Setting height & width with attributes

When we add a <canvas> element to the page without providing any further instructions, the default size of the canvas will be drawn at 300px x 150px.

These values describe the coordinate space of the canvas and if we don't apply any CSS dimensions to the canvas element will be rendered to the screen at 300px x 150px (i.e. The coordinate space and the screen space are 1:1).

If we want to create a coordinate space of different dimensions, we can add a width and height attribute to the canvas element as following.

<canvas width="240" height="160">

It is important to realise that applying any CSS dimensions to the canvas element directly will cause unintended consequences. To understand this better, we can look at an example.

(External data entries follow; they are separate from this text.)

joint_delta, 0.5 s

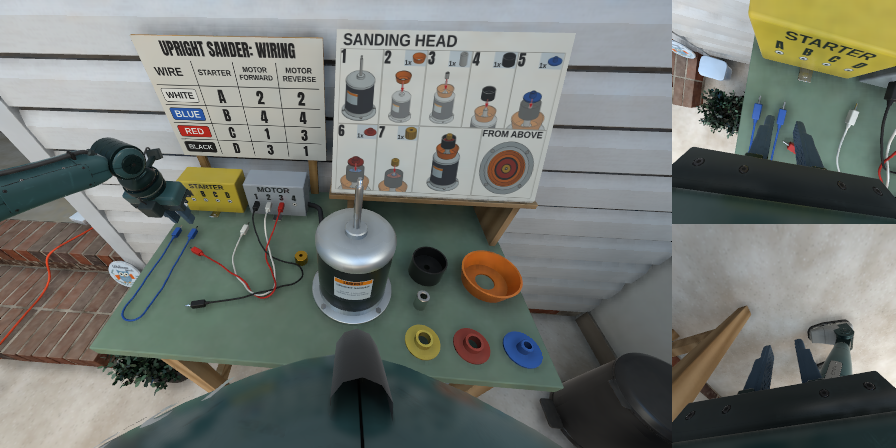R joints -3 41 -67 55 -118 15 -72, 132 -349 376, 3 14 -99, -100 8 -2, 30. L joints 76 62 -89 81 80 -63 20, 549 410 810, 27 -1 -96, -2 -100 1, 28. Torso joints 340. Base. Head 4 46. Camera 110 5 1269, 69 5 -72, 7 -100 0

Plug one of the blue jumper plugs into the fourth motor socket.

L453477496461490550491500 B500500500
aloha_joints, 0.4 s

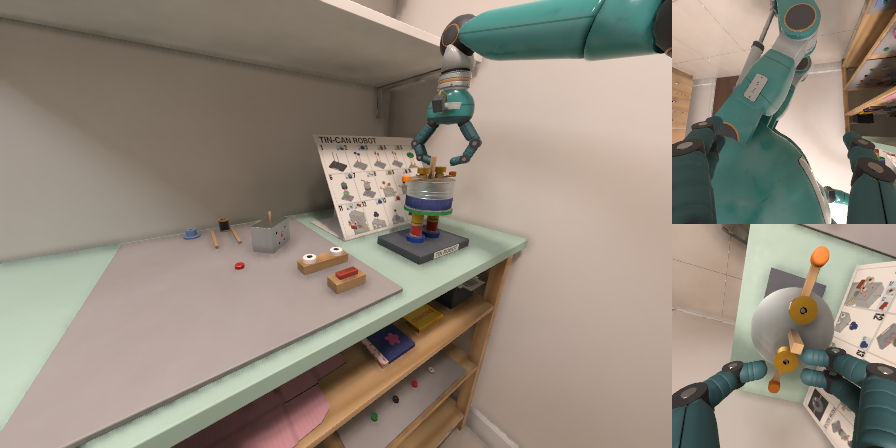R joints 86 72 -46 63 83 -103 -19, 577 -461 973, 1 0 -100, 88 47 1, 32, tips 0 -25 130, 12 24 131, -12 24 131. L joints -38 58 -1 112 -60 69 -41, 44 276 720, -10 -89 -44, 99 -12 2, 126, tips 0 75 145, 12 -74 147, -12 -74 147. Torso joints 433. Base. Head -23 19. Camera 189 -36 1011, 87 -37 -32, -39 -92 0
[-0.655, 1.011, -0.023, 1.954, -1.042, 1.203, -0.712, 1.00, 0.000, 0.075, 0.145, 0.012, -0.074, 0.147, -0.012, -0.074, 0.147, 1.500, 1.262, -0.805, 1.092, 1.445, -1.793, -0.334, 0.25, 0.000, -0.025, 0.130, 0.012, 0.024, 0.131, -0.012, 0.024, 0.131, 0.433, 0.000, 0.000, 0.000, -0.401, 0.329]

In the example below we have created two canvases which both represent 240px x 160px in the screen viewport. The orange canvas has been created using the width and height attributes of the canvas. The green canvas has applied styles to set the size of the canvas.

Initially, it appears that both canvases produce the same result.

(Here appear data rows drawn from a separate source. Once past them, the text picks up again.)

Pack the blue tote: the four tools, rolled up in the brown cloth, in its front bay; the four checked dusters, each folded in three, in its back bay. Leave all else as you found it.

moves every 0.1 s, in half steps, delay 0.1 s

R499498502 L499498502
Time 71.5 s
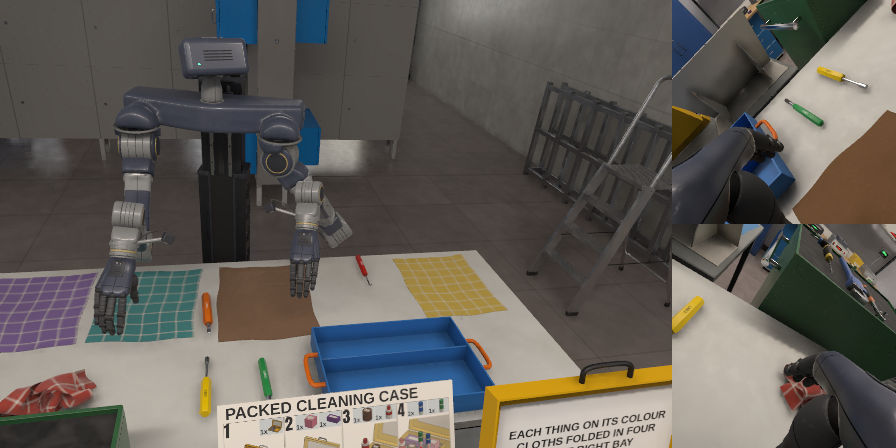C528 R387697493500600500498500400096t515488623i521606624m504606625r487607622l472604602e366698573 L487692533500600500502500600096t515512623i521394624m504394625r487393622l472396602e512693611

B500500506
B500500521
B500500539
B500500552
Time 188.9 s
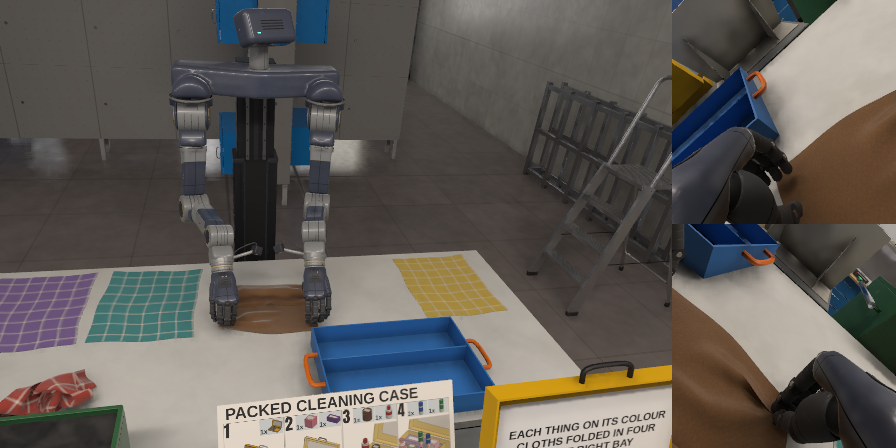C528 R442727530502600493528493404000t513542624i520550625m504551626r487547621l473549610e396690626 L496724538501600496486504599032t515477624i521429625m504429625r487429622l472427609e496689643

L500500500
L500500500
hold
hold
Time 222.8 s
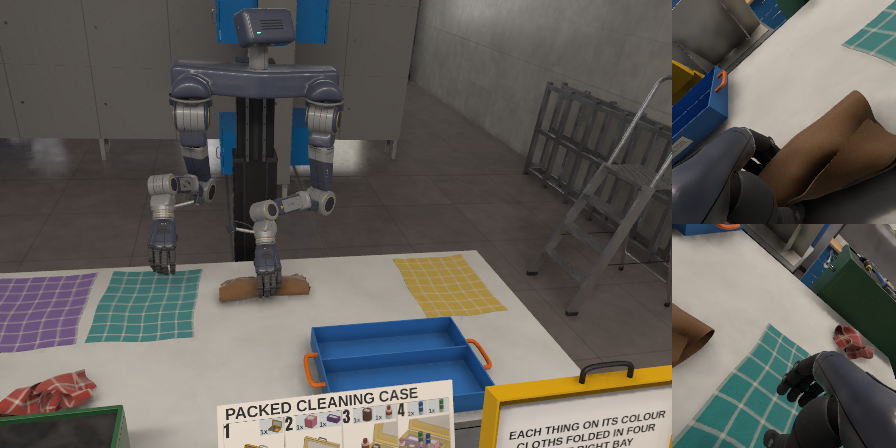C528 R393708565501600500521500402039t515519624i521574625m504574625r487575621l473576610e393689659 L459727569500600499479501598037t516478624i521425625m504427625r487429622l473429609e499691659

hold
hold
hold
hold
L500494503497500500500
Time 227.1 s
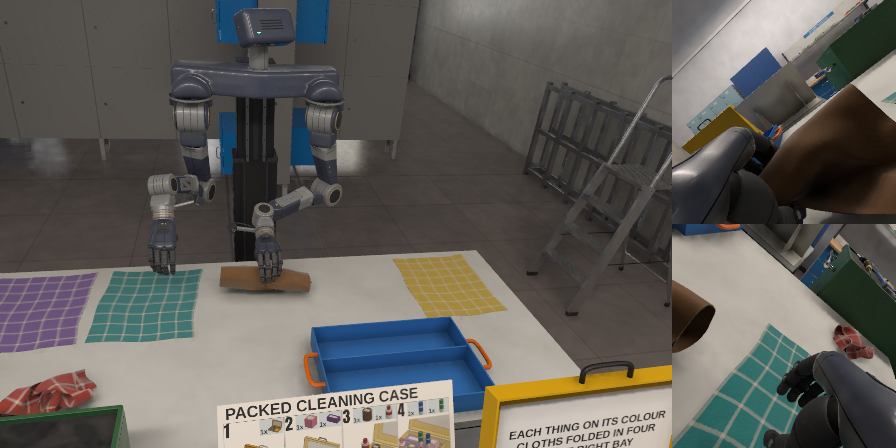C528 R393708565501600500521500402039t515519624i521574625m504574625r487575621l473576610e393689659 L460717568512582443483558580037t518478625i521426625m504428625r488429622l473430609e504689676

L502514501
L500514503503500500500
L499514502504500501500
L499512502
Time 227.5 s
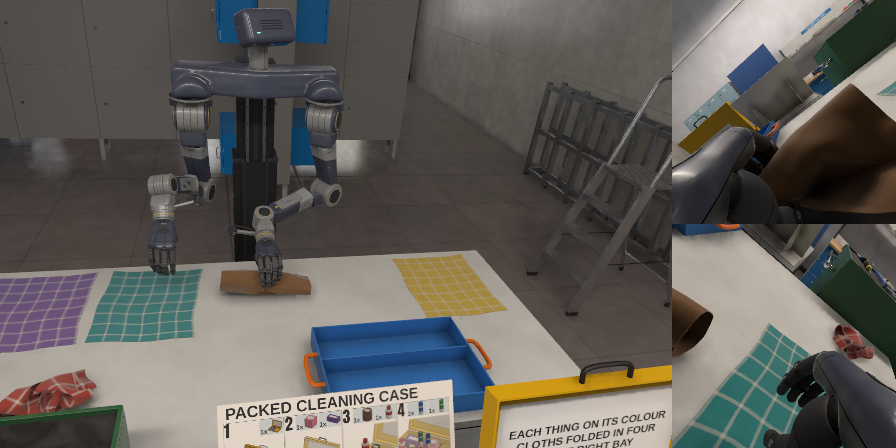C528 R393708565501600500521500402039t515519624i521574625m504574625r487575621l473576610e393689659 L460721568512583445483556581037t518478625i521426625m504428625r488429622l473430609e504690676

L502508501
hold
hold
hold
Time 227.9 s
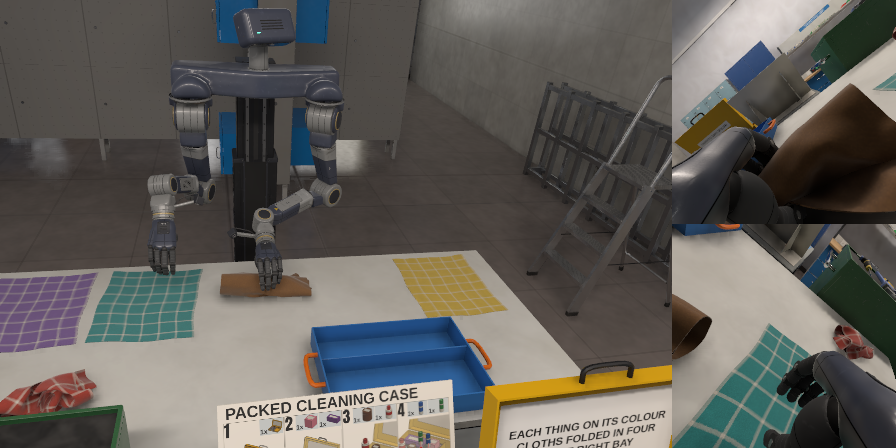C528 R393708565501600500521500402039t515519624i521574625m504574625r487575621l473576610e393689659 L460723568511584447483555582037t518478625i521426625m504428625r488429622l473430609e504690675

However, if we now click the 'Draw Image' button which will set the img.src = ... in the app.js file, we can see that we now have two different results.

To understand what is happening, let's first take a look at the orange canvas. The HTML canvas element has the width attribute set to 240px and the height set to 160px. This is what creates a canvas element of the same screen dimensions 240px x 160px. When the image has loaded, we then draw the image to the size of 240px x 160px. This causes the image to cover the whole of the canvas.

If we then consider the green canvas, we have only used CSS styles to set the dimensions of this element. This means that the canvas occupies the same amount of screen space as the orange canvas. However, this time when we render the image using the same dimensions as we did for the orange canvas. We see that the image has become warped and the image width does not cover the whole width of the canvas. Similarly, the height is also not quite the way we would expect it to be.

The reason the green canvas does not appear as we expect is that there is a misalignment between the canvas coordinate space and the screen coordinates. For the orange canvas, we have a canvas with canvas coordinates width of 240px and a screen width of 240px. However, for the green canvas we have the default canvas coordinates width of 300px drawn on the screen with width of 240px

There are a couple of ways that we could change the green canvas to produce the correct results. We could either add width and height attributes to the green canvas so that once again the canvas coordinates and the screen coordinates were at the correct ratio. Alternatively, we could change the drawImage command so that it covered the whole of the canvas by changing it to ctx2.drawImage(img, 0, 0, 300, 150).